When the time came to execute Eichmann, they had to discuss what to do with his body afterwards. The court decided that he should be executed by hanging, but there were no instructions given about what to do with the remains. They didn’t want to burn the corpse in a crematorium, because that would have been too similar to what happened to his victims in Auschwitz. Neither did they want to bury him in Jerusalem, because they were afraid that his evil bones might contaminate the earth. It was never revealed and nobody knows what they finally did with Eichmann’s body, whether he remained on Israeli soil or whether he was secretly flown out to some other country like nuclear waste. Perhaps he has now gone to the same place as all his victims. There is no grave and no resting place and it looks like he’s become invisible again.

After that I tried to put all the things that happened to me out of my mind. I became the expert at forgetting. I developed a bad memory. I trained myself to go for weeks without remembering anything at all, but then it would come back again through my spine. There was an ache left over from the operation that wouldn’t go away. I could still feel it following me around even when I sat down or leaned back against a chair. If anyone touched me I would jump with the sensation of the needle going into my spine again. At night, I had to sleep with my back to the wall. In school I sat at the back of the class. On the bus, too, always the back seat. I even started walking home sideways, like a crab, with my back to the side of the buildings as much as possible. I kept looking around all the time to make sure there was nobody after me, whispering or laughing behind my back.

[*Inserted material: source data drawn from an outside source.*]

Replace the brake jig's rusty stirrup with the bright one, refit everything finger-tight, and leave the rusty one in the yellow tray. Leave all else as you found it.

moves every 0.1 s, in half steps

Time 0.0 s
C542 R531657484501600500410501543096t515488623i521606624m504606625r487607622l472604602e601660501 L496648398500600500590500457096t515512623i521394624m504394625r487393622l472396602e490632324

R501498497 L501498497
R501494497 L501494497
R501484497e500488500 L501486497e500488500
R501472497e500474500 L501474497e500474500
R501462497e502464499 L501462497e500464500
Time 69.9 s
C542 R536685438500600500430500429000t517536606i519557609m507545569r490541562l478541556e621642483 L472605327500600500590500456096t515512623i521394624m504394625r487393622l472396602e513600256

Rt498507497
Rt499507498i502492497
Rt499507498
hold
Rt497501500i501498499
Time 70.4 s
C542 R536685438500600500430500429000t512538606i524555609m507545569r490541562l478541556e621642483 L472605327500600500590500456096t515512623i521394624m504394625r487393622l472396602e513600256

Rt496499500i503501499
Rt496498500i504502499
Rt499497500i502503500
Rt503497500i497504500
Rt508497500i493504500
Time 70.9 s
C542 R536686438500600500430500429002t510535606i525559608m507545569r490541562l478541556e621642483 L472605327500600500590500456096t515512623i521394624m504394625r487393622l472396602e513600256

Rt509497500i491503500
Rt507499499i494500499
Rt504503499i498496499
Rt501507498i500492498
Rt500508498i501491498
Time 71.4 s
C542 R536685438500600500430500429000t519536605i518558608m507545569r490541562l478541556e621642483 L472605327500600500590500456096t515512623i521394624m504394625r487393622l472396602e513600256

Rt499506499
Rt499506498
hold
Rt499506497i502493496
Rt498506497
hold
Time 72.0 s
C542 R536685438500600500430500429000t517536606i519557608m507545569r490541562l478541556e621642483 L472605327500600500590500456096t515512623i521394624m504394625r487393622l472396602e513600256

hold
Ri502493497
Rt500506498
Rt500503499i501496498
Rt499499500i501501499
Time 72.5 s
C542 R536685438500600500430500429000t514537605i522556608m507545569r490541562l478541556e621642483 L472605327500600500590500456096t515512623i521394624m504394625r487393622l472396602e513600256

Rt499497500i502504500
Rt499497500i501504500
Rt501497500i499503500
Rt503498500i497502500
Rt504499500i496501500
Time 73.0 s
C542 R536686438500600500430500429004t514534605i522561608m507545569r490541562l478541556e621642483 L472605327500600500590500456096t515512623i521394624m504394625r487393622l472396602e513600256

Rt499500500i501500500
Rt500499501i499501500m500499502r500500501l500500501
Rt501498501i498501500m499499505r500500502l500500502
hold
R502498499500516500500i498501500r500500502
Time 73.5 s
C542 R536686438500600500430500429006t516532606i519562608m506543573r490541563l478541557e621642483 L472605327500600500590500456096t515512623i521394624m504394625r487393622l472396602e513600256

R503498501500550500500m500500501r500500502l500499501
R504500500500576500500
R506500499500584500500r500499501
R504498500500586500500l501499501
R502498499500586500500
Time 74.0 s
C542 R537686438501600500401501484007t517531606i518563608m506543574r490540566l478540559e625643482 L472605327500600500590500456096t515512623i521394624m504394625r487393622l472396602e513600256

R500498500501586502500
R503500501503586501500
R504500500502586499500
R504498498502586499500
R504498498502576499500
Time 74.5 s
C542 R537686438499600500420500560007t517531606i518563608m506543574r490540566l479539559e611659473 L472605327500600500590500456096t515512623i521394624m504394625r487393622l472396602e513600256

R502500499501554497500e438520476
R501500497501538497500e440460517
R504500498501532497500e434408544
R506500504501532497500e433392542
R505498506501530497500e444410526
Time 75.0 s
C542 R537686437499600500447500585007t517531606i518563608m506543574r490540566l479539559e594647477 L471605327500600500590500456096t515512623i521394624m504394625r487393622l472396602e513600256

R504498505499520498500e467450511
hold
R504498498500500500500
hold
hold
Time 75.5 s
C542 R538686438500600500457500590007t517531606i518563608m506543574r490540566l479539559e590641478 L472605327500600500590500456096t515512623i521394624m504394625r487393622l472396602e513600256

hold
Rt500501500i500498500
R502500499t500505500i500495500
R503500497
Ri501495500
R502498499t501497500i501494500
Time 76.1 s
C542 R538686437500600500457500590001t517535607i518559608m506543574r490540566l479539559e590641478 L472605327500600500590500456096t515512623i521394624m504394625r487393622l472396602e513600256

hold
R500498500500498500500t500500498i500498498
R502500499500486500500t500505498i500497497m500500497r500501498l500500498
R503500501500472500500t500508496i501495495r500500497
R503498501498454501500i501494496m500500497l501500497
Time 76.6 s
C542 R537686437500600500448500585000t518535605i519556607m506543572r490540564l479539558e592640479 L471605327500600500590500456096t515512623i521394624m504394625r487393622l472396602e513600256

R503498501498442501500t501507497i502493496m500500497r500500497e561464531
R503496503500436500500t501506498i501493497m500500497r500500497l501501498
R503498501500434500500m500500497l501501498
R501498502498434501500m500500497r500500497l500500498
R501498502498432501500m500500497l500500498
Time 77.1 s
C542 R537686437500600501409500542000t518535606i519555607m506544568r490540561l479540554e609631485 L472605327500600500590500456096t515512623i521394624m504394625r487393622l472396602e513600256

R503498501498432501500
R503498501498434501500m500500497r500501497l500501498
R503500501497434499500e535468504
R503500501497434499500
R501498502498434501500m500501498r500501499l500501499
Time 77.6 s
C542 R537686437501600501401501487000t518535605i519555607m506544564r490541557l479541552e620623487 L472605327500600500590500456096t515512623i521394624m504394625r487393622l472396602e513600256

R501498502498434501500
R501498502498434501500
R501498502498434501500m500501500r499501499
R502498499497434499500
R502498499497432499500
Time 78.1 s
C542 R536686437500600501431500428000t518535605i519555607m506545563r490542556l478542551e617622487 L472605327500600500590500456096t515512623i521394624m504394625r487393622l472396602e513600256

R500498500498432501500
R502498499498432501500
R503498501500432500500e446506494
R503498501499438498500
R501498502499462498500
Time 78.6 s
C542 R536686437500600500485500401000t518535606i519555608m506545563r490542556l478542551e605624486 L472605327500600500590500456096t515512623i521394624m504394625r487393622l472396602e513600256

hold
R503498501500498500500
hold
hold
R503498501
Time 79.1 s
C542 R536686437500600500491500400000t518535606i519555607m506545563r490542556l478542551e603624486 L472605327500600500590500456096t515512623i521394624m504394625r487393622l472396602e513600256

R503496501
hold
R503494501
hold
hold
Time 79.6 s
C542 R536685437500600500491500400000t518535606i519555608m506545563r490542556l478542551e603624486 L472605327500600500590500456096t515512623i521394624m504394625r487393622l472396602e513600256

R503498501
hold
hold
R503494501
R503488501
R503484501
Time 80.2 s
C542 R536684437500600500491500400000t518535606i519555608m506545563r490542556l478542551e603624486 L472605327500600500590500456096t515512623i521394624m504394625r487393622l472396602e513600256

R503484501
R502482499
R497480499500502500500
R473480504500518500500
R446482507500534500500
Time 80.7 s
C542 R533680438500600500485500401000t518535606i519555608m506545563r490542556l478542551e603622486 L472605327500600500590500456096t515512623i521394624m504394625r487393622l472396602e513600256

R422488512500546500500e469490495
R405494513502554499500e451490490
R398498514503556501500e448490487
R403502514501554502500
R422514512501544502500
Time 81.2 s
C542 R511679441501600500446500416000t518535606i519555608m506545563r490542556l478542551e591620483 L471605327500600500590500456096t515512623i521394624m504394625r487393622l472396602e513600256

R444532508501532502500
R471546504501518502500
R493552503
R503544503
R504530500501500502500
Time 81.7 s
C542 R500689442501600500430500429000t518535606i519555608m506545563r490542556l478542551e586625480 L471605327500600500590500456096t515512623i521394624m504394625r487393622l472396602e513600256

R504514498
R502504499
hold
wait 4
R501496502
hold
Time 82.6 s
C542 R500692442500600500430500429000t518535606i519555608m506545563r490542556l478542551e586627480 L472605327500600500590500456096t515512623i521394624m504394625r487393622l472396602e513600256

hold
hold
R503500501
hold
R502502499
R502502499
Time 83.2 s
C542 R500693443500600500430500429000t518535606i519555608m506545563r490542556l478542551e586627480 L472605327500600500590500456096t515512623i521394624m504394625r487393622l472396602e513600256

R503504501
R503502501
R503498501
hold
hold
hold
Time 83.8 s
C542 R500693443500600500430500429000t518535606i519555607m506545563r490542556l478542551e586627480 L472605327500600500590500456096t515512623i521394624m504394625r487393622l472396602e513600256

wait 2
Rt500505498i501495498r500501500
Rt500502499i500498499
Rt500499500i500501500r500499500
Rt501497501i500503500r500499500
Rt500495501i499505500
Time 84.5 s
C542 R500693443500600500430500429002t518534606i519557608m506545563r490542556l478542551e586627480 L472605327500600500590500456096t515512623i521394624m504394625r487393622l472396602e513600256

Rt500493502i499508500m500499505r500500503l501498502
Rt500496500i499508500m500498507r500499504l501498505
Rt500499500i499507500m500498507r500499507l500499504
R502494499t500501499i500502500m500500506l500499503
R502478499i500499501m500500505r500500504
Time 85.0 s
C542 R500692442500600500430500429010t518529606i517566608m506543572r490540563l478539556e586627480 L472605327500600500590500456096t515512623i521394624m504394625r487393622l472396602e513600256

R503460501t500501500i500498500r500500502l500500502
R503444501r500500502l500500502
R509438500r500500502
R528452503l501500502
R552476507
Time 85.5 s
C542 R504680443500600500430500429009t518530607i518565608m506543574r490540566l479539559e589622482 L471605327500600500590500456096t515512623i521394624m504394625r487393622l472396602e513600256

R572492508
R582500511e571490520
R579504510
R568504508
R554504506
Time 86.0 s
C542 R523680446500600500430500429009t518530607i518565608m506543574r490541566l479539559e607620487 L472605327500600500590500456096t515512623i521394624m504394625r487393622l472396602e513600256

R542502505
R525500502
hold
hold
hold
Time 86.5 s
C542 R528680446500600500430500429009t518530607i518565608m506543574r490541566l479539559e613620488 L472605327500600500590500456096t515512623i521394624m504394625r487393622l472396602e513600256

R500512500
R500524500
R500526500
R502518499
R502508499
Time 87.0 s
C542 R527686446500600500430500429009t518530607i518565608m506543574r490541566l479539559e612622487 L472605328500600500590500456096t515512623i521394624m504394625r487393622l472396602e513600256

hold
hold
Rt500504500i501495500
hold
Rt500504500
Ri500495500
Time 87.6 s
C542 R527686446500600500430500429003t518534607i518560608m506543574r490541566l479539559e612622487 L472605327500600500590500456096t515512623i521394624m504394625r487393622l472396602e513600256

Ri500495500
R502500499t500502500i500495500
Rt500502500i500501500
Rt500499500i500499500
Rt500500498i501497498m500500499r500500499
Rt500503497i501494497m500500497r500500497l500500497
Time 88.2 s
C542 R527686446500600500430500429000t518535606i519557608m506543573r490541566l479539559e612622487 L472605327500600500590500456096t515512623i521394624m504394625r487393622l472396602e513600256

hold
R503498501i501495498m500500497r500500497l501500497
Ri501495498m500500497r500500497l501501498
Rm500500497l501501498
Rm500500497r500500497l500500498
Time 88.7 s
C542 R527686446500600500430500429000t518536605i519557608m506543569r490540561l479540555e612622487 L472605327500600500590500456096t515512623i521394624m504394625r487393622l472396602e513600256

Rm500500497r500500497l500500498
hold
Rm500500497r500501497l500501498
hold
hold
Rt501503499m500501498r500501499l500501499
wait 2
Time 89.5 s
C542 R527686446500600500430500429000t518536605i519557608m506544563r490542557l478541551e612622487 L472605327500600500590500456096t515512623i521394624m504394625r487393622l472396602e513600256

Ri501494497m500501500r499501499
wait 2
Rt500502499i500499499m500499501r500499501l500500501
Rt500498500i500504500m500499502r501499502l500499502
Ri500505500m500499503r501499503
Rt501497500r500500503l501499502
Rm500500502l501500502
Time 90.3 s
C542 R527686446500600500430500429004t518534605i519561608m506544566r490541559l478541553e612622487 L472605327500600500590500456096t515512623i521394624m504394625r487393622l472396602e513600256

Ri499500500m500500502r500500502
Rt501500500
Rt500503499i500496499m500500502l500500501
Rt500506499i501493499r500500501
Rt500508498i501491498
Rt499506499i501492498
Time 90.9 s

One day at the harbour, I was in charge, standing at the door of the shed when these girls came up asking
questions. Everybody was gone out fishing and I was left to look after the place on my own, leaning against the side of the door just like Dan Turley does all the time. I was the boss and one of the girls came right up and stared into my face, chewing gum.

‘How much is your mackerel?’ she asked.

I knew she wasn’t serious about buying fish, because the other girls started killing themselves laughing. They were falling around the place, sitting down on the trellis, saying lots of other crude things about mackerel and asking how big they were. I didn’t answer them. All I could do was smile.

‘How much is it for a trip round the island?’ she asked, and I could smell the sweetness of the chewing gum in her mouth, she was up that close to my face.

When they got no answer, they started having a big conversation among themselves, putting words into my mouth. They asked if it mattered how many were in the boat and one of them said I wouldn’t mind as long as they didn’t all sit on top of me at the same time. They wanted to know if it would be a big boat and the others said, big as you like. They asked if I would show them the goats on the island and they answered themselves and said I would catch one of the goats for them so they could ride him around the island all afternoon.

‘Don’t mind them,’ the girl with the chewing gum said. ‘Seriously? How much is it for the four of us out to the island?’

I wanted to laugh out loud and have something funny to say back to them. I thought of picking up a mackerel and holding it up to their faces for a laugh, to see what they would say then. But I couldn’t do it. I was afraid they would discover who I was. I kept leaning against the shed
with my shoulder stuck to the door frame. I felt the pain starting up like a big weight on my spine, as if I was lying face-down with a concrete block on the small of my back. I know that if you say nothing, people will put words in your mouth. They kept guessing what was in my head. They came past me into the shed and walked around examining things.